Безо всяких дискуссий мы решили открыть иллюминатор с моей стороны. Он был небольшого размера, достаточного только для того, чтобы в случае пожара можно было очистить кабину от дыма, но, открыв окно на скорости 320 км/ч, мы как будто оказались в самом центре урагана. Был жуткий шум, наши перепонки лопались от падения давления в кабине, еще и эта змея, которая пыталась обвиться вокруг всего, за что могла зацепиться. Однако пожарные отлично справляются с критическими ситуациями. Расс спокойно перегнулся через меня, просунул руку в окно, каким-то образом протащил туда змею, а потом разжал руку. Уф. Змеи больше нет. Мы быстро закрыли иллюминатор и решили осмотреться, нет ли здесь еще змей. И как змея вообще смогла пробраться в кабину? Неужели это действительно произошло?

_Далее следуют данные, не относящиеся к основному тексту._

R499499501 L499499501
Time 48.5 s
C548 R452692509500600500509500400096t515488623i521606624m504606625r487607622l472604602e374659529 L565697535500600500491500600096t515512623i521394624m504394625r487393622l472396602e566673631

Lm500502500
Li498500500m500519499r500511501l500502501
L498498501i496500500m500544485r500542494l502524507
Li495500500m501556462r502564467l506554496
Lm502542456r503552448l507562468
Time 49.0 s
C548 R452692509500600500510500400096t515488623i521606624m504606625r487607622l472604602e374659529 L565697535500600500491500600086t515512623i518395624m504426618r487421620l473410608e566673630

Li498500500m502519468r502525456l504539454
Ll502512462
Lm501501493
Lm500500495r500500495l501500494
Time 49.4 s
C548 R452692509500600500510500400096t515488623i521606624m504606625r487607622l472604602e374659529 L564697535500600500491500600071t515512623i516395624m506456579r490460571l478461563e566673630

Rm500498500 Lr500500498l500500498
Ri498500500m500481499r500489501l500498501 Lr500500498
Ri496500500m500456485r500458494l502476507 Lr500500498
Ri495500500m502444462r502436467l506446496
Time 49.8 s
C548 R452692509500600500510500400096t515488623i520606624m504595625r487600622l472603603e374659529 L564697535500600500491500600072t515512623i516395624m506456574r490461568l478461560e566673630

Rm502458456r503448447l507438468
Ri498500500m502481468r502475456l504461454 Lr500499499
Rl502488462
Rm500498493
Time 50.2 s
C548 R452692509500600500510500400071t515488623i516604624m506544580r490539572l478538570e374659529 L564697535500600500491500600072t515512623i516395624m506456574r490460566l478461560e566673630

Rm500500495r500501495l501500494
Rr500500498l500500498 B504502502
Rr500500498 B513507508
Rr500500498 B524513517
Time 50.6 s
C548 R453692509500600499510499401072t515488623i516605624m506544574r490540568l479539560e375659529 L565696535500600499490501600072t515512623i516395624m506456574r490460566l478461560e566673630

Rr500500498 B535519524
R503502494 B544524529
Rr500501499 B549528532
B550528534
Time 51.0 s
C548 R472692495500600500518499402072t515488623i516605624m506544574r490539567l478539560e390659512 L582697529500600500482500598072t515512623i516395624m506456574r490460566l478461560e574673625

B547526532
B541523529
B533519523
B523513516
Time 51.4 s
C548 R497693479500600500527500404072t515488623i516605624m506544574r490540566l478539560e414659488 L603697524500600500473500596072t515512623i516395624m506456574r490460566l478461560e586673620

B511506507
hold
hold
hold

Взрыв нервного смеха после мощного выброса адреналина. Теперь уже это происшествие казалось невероятной выдумкой, веселым анекдотом. Потом я задумался: а где эта змея теперь? И я представил себе такую картину: черная змея, извивающаяся в свободном падении, сбитая с толку и дезориентированная, разбивается о ветровое стекло автомобиля — и я перестал смеяться, потому что я отлично понимал, каково это.
Возвращаясь на Землю из космоса, я испытывал ощущения, как будто меня грубо сбросили вниз с небес, и потом — шлеп! Еще час назад я обладал способностями супергероя — я мог летать. Теперь же я был так слаб, что без посторонней помощи с трудом мог пройти, прихрамывая, только пару шагов. Мое тело, избалованное роскошью невесомости, агрессивно протестовало против возвращения гравитации. Я был истощен, меня тошнило; мои конечности будто налились свинцом, а координация была нарушена.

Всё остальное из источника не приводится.